Wir trauern um Natan Grossmann
Natan Grossmann wurde 1928 in Zgierz bei Łódź in Polen als Sohn eines jüdischen Schusters geboren. Zuhause sprach die Familie jiddisch. Nach der Besetzung der Stadt durch deutsche Truppen im Herbst 1939 ging die Familie nach Łódź zu Verwandten, aber schon 1940 zwangen die deutschen Besatzer die jüdisch-polnische Familie in das Getto der in Litzmannstadt umbenannten Stadt Łódź. Sein Vater und seine Mutter wurden dort ermordet, sein Bruder im nationalsozialistischen Vernichtungslager Kulmhof, das sich in der polnischen Gemeinde Chełmno, etwa 70 Kilometer von Łódź, befand, vergast. Natan Grossmann überlebte nicht nur Hunger und Verzweiflung im Getto, sondern auch das KZ Auschwitz-Birkenau und das Außenlager des KZ Neuengamme in Braunschweig-Vechelde. Am 2. Mai 1945 wurde er im mecklenburgischen Ludwigslust von amerikanischen Truppen befreit. Nach dem Krieg lebte er zunächst in Israel, später zog er nach München, wo er heiratete.
Bruder, Mutter und Vater, Onkel und Cousinen – nahezu alle Verwandten von Natan Grossmann fielen dem nationalsozialistischen Morden zum Opfer. Viele Jahre hatte er nicht über die Zeit gesprochen. Erst als ihn vor gut zehn Jahren Filmemacherin Tanja Cummings kontaktierte, brach er sein Schweigen. Seitdem war er als Zeitzeuge aktiv und berichtete über seine Erfahrungen, auch in der KZ-Gedenkstätte Neuengamme: „Ich bin verpflichtet, sonst ist keiner mehr da“, sagte er.

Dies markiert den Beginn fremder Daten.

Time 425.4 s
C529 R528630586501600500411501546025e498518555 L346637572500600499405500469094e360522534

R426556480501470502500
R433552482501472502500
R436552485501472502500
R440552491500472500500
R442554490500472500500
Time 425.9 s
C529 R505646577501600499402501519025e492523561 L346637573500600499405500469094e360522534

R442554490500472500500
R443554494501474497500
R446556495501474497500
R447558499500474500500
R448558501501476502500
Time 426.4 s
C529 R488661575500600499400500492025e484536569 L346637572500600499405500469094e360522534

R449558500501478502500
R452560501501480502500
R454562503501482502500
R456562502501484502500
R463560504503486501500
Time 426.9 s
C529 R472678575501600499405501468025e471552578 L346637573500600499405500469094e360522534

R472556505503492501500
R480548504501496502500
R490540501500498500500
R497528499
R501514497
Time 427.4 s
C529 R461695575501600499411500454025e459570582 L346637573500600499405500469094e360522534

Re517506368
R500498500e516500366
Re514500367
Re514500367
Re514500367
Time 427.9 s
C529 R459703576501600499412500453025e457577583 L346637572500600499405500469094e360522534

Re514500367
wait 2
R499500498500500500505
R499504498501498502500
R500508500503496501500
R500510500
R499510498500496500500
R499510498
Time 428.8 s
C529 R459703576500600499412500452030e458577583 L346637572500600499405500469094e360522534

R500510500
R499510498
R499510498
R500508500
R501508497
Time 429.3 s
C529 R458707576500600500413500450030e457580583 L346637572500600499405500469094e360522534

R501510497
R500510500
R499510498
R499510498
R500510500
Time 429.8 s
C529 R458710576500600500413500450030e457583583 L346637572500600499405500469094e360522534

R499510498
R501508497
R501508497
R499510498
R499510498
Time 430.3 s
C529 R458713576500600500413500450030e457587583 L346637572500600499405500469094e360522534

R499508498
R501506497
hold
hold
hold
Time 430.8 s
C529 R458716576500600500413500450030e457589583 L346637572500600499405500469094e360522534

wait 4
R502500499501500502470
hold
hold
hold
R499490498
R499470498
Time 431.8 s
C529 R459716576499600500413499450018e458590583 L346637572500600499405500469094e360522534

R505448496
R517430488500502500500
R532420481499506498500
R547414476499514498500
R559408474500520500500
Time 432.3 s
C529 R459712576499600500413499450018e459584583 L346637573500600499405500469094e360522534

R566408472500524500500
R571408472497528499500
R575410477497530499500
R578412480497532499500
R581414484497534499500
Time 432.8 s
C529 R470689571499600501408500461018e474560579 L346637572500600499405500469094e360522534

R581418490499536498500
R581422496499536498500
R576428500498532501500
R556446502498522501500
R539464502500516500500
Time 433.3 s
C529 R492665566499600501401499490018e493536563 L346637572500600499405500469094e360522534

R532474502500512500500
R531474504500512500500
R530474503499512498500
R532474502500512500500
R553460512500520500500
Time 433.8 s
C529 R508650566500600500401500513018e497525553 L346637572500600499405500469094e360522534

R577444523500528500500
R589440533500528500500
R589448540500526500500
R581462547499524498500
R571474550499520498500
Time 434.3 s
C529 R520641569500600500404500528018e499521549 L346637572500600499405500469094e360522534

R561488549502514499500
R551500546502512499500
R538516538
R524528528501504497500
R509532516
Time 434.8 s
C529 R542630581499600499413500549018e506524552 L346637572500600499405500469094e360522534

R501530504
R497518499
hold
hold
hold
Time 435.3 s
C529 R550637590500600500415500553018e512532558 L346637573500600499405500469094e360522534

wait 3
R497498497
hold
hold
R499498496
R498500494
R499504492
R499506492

Natan Grossmann hatte die Gabe, seine Zuhörer*innen mit seinen eindrucksvollen Berichten zu fesseln. Noch in diesem Jahr hatte er geplant, zu den Gedenkfeierlichkeiten am 3. Mai nach Hamburg zu fahren. Nun haben wir unerwartet von seinem Tod erfahren. Wir trauern mit seinen Angehörigen und seinen Freund*innen.